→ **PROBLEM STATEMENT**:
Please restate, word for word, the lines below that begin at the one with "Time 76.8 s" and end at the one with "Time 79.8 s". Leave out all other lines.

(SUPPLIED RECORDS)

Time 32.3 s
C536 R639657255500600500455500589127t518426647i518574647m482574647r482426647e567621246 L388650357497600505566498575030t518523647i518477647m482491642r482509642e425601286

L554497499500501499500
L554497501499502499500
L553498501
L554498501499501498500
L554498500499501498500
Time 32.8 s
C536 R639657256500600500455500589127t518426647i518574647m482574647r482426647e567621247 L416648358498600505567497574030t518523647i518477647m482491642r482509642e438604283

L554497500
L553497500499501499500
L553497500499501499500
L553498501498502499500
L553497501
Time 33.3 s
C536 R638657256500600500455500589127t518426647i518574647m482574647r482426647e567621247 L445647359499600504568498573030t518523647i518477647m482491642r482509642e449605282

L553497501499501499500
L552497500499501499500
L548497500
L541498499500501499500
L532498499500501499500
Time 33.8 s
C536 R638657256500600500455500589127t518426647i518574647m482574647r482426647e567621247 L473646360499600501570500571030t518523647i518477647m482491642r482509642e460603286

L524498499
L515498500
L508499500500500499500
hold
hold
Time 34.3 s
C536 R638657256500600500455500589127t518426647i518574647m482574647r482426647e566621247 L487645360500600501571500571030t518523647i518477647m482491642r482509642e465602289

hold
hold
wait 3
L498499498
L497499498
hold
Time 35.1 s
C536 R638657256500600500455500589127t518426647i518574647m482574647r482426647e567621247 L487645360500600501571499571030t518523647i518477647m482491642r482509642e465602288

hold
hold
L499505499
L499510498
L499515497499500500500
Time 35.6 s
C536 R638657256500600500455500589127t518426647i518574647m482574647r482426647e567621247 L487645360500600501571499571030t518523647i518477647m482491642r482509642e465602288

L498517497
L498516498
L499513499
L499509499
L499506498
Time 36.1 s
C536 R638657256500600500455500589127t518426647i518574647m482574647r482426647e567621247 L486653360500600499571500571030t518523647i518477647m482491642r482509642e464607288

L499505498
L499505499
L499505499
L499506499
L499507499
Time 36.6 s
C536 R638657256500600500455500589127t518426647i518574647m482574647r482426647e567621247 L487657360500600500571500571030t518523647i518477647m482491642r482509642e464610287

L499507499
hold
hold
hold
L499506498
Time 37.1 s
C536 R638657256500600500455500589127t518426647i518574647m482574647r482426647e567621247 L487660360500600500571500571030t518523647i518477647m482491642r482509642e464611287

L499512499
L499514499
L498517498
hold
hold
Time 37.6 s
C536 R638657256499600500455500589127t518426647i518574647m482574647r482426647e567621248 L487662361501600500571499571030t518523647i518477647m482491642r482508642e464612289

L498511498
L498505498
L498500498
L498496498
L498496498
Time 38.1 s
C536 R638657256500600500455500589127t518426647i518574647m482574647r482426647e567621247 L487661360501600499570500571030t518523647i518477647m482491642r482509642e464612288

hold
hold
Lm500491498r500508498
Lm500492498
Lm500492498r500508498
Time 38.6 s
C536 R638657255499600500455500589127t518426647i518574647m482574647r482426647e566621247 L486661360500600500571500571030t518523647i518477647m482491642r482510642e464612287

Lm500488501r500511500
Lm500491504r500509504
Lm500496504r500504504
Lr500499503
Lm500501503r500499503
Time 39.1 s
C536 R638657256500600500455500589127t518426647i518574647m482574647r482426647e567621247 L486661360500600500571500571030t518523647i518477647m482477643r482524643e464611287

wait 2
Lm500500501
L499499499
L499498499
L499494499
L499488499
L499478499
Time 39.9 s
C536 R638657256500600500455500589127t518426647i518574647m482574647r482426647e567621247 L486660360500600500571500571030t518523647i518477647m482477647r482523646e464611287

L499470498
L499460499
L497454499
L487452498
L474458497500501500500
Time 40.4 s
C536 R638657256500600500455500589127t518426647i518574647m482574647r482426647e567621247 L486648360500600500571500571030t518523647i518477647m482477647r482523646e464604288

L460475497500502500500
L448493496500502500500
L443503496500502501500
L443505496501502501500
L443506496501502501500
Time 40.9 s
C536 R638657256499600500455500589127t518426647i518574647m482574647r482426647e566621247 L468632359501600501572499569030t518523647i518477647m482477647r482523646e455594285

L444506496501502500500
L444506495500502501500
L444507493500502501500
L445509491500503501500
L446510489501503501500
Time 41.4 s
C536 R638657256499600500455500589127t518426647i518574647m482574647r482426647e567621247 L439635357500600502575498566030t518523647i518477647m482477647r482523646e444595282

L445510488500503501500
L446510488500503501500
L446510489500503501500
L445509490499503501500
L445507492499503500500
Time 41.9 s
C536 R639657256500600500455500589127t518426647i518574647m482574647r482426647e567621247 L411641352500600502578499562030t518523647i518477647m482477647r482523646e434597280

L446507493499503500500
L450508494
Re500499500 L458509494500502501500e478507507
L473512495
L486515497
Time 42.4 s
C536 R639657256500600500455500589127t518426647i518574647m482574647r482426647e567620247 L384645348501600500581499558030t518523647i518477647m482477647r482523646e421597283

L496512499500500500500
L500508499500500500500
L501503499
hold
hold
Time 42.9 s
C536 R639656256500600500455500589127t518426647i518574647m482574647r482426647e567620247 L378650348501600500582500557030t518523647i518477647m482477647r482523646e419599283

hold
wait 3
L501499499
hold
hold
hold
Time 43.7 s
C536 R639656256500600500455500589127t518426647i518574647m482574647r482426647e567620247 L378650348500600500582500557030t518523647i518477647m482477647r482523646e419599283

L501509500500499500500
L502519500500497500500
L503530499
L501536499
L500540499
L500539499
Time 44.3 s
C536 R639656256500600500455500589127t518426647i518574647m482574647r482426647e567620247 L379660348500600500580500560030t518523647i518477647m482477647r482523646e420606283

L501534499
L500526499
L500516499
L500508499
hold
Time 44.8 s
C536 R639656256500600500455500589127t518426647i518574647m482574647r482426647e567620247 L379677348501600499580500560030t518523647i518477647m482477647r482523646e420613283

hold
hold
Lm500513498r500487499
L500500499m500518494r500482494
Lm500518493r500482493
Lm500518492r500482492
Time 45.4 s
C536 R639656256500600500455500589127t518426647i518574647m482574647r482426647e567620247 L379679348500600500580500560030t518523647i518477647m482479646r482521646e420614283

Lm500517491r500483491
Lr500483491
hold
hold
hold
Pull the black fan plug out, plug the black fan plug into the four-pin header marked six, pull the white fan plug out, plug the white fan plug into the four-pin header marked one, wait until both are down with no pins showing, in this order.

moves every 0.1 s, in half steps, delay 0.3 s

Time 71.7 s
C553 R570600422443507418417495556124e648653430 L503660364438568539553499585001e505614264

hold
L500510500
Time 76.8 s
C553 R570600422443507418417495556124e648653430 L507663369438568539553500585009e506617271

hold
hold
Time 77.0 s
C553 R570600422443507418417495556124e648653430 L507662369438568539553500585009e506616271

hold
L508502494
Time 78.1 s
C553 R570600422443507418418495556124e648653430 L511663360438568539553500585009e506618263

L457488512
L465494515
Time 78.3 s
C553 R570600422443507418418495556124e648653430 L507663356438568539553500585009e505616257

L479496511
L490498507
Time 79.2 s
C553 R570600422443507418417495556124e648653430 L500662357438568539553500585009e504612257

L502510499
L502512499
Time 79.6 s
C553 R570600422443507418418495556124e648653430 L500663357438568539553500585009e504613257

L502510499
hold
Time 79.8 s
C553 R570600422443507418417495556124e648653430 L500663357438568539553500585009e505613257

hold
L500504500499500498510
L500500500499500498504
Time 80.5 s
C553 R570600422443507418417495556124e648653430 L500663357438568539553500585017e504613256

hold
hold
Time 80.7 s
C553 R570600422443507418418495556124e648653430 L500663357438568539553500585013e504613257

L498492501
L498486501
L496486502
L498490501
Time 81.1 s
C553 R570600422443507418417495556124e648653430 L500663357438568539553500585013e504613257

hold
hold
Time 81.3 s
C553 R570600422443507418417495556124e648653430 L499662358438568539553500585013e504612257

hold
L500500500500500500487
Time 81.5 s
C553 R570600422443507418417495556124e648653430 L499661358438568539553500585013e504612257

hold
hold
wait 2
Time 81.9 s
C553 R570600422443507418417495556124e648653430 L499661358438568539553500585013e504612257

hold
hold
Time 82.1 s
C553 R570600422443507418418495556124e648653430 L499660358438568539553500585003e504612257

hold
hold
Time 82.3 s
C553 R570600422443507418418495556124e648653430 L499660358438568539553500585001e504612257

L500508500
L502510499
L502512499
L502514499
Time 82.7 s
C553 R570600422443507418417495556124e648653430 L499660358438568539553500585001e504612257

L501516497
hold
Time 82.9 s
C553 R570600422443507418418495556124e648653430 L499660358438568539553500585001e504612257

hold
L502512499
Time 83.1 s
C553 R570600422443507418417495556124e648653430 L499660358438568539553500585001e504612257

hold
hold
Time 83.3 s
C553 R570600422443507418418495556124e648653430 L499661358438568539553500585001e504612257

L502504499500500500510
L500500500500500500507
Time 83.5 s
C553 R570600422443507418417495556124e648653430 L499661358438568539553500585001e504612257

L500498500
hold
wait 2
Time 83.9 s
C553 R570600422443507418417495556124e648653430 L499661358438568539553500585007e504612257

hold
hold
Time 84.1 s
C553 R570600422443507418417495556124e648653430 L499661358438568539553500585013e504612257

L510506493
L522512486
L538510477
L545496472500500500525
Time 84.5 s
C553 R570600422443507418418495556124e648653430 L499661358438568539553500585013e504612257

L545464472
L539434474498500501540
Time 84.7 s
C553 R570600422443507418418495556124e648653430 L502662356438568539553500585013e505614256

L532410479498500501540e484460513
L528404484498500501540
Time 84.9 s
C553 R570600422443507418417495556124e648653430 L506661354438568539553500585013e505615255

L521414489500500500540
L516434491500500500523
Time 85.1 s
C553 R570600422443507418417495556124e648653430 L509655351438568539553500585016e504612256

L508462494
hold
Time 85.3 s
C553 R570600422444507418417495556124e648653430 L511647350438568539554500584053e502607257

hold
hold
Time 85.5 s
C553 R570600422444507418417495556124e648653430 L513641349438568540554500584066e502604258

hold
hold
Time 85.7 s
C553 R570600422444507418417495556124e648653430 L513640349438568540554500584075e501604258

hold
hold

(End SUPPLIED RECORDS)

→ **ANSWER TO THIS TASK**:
Time 76.8 s
C553 R570600422443507418417495556124e648653430 L507663369438568539553500585009e506617271

hold
hold
Time 77.0 s
C553 R570600422443507418417495556124e648653430 L507662369438568539553500585009e506616271

hold
L508502494
Time 78.1 s
C553 R570600422443507418418495556124e648653430 L511663360438568539553500585009e506618263

L457488512
L465494515
Time 78.3 s
C553 R570600422443507418418495556124e648653430 L507663356438568539553500585009e505616257

L479496511
L490498507
Time 79.2 s
C553 R570600422443507418417495556124e648653430 L500662357438568539553500585009e504612257

L502510499
L502512499
Time 79.6 s
C553 R570600422443507418418495556124e648653430 L500663357438568539553500585009e504613257

L502510499
hold
Time 79.8 s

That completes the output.